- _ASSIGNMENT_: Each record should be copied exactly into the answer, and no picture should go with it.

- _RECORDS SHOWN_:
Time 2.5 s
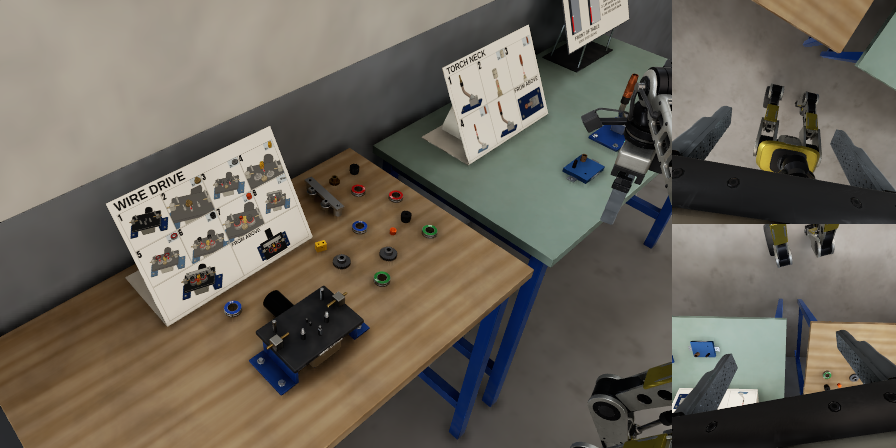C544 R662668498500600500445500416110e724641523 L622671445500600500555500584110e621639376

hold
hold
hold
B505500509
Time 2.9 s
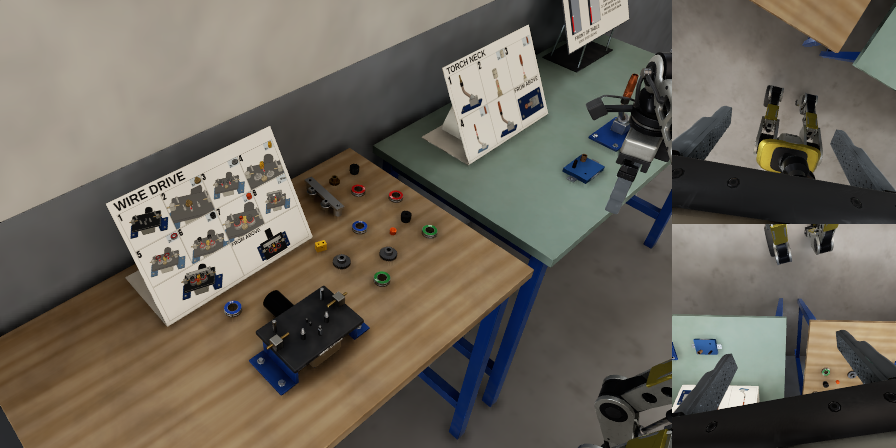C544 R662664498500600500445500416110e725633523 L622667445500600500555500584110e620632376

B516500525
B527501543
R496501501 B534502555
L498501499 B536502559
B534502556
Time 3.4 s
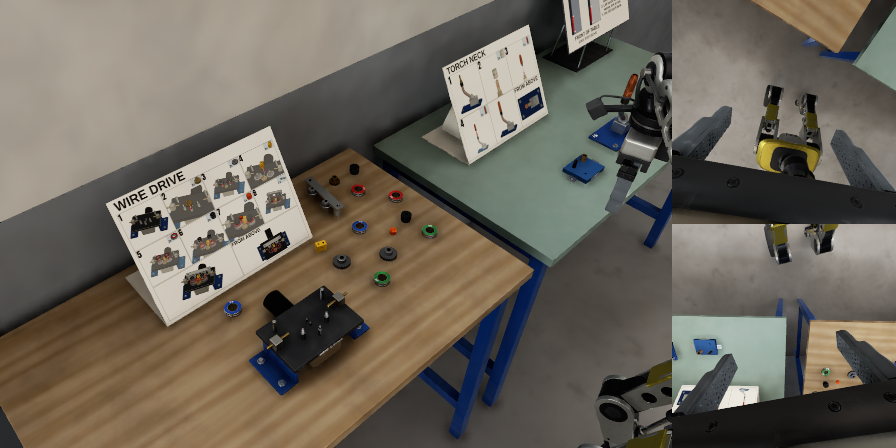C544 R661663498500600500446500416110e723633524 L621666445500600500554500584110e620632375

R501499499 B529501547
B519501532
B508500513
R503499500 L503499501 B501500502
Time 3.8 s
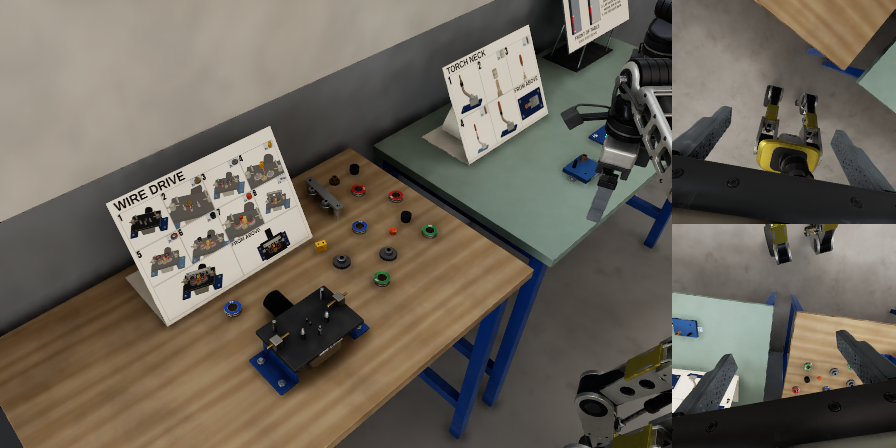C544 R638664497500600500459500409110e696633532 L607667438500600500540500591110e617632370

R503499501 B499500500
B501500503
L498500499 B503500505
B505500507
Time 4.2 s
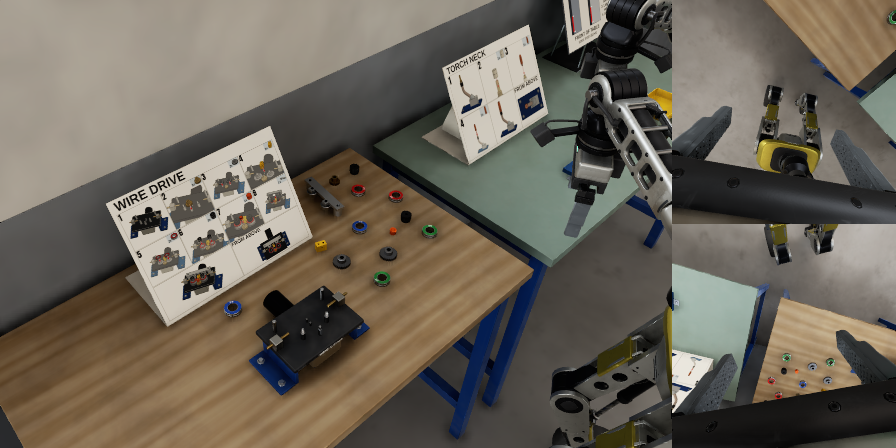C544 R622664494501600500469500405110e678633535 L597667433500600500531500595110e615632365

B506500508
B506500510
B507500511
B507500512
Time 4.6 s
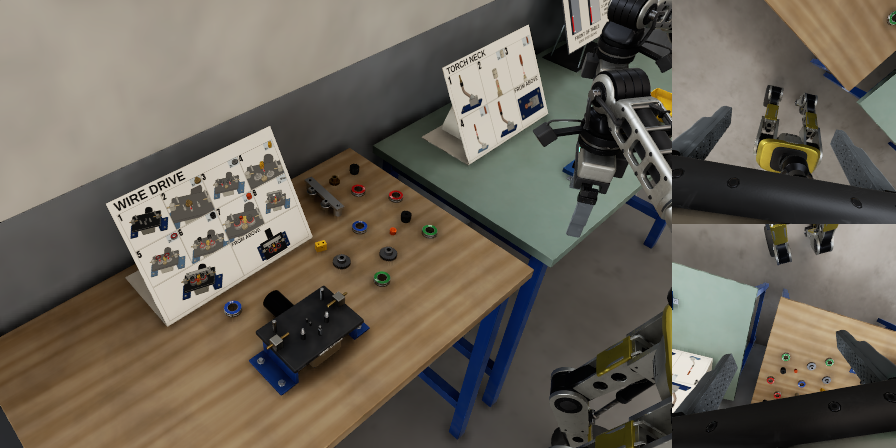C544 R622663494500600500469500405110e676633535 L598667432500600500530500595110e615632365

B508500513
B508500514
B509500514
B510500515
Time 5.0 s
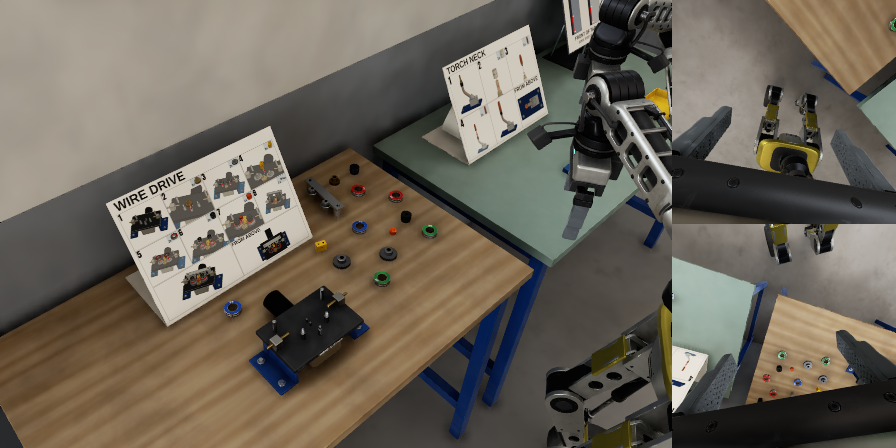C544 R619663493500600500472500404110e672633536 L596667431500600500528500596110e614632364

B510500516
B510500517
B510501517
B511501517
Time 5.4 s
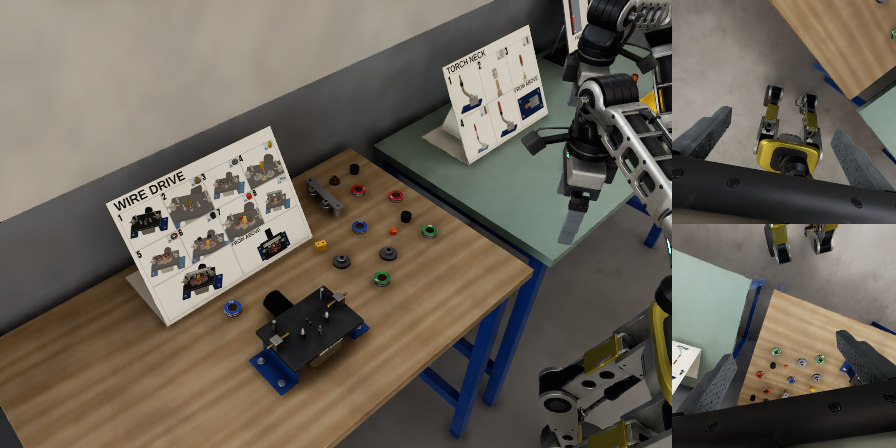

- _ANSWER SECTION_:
Time 2.5 s
C544 R662668498500600500445500416110e724641523 L622671445500600500555500584110e621639376

hold
hold
hold
B505500509
Time 2.9 s
C544 R662664498500600500445500416110e725633523 L622667445500600500555500584110e620632376

B516500525
B527501543
R496501501 B534502555
L498501499 B536502559
B534502556
Time 3.4 s
C544 R661663498500600500446500416110e723633524 L621666445500600500554500584110e620632375

R501499499 B529501547
B519501532
B508500513
R503499500 L503499501 B501500502
Time 3.8 s
C544 R638664497500600500459500409110e696633532 L607667438500600500540500591110e617632370

R503499501 B499500500
B501500503
L498500499 B503500505
B505500507
Time 4.2 s
C544 R622664494501600500469500405110e678633535 L597667433500600500531500595110e615632365

B506500508
B506500510
B507500511
B507500512
Time 4.6 s
C544 R622663494500600500469500405110e676633535 L598667432500600500530500595110e615632365

B508500513
B508500514
B509500514
B510500515
Time 5.0 s
C544 R619663493500600500472500404110e672633536 L596667431500600500528500596110e614632364

B510500516
B510500517
B510501517
B511501517
Time 5.4 s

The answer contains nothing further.